Developers are asking District Court to either order the council to approve their plan or pay them for the losses they incurred by keeping the land undeveloped.

"The city's denials, and the reasons stated for the denials, have, in effect, made it impossible for plaintiff to make any economic use of a portion of the property," attorney Mark Fiorentino wrote in the six-page complaint.

"The City Council's actions and the comments of the members of the City Council evidence a clear intent to deny all proposed projects for the property," Fiorentino added.

Some council members, who said they denied the project primarily because of the traffic it would add to what has been called the city's worst intersection, said they stood by their decision.

"(Property) rights as opposed to pure greed are two different things," said Mayor Jan Laverty Jones, who noted the zoning on the land has stayed the same despite tremendous changes in the surrounding area. "That should be left to a council to decide on the impacts of those changes."

Developers had presented a traffic study that said the impacts of the development would be low so long as several improvements were made, but the council rejected the study's conclusions.

Councilman Michael McDonald, who represents the area, said he wants the city to fight the lawsuit.

"If that's what's entailed in doing my job, then I don't have a problem with it," he said. "We're doing the right thing for the neighborhood.

"For so long, it has been status quo to give the developer anything he wants ... but I am pro-neighborhood," McDonald added. "I will be the shield for the neighborhood."

"I think this is going to be a difficult lawsuit for the plaintiff," agreed Councilman Matthew Callister, an attorney. "The City Council is well within its constraints to say, for reasons of traffic, we can't put more development on this site."

Callister said he was "troubled" by judges making land-use decisions that second-guess the rulings of the council, but added "I trust the system."

In his own ward, however, the system has gone against him twice: Two apartment projects that were rejected initially by the council were later restored by District Court judges, prompting Callister to sponsor a formal temporary ban on apartment-building in his northwest district.

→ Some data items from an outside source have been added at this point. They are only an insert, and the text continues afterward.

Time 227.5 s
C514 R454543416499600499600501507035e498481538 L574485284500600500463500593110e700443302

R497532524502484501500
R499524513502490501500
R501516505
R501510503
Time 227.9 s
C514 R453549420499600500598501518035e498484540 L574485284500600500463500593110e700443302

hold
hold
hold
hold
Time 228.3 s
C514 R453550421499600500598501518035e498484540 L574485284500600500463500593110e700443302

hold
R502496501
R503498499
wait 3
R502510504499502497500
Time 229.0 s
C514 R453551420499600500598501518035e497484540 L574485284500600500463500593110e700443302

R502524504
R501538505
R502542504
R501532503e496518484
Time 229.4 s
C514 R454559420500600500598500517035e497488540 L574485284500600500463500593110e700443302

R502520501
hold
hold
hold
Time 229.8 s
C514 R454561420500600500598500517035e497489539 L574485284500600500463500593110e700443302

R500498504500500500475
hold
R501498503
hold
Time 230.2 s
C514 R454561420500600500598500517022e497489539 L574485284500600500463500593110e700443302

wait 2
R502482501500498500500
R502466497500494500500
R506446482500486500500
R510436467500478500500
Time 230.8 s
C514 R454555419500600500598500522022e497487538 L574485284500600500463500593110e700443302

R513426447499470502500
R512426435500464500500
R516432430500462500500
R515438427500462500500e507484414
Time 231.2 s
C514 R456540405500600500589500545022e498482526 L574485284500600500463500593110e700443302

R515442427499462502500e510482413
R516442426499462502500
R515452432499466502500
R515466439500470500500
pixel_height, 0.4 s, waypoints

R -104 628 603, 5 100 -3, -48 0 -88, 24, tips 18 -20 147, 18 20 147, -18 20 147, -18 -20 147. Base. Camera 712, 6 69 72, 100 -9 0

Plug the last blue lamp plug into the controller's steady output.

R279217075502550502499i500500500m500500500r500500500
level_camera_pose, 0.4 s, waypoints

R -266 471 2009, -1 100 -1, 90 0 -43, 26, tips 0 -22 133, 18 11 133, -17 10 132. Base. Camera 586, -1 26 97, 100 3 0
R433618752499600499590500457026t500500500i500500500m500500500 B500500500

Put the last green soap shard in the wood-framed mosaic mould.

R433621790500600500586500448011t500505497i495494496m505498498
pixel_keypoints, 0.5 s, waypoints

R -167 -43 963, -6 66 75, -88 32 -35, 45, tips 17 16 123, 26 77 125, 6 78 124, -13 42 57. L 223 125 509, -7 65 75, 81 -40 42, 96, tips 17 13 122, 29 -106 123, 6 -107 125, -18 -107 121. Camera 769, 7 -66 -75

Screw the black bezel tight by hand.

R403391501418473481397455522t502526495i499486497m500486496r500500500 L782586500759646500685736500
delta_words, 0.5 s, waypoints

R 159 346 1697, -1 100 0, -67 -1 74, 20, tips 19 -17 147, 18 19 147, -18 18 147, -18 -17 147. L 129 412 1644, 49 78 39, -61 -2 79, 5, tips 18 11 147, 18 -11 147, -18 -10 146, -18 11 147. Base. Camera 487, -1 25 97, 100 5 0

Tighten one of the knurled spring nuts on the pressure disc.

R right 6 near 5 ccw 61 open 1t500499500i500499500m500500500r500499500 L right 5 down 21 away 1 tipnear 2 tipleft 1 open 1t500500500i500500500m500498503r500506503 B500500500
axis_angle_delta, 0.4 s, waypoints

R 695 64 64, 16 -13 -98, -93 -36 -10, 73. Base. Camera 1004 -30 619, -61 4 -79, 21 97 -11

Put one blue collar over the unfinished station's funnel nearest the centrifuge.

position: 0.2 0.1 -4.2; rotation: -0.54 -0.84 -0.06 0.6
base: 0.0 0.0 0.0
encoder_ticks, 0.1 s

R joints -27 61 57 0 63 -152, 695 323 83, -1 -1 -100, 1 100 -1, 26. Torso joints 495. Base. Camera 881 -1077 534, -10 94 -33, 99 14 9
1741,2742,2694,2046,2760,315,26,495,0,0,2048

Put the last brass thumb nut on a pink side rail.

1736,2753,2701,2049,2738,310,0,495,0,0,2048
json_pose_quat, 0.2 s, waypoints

In those cases, the judges found that the council had improperly exercised its authority to deny projects that were permitted under the general plan and zoning, which is considered a property right. The Sahara-Rancho project is allowed under the zoning that exists on the site, according to the lawsuit.

Last year, another developer proposed three high-rise office towers of 30, 20 and 15 stories on the site, a plan that was handily rejected at City Hall in July. The newer proposal, which the council nixed March 20, was drastically scaled back, but still generated opposition from residents in the neighborhood.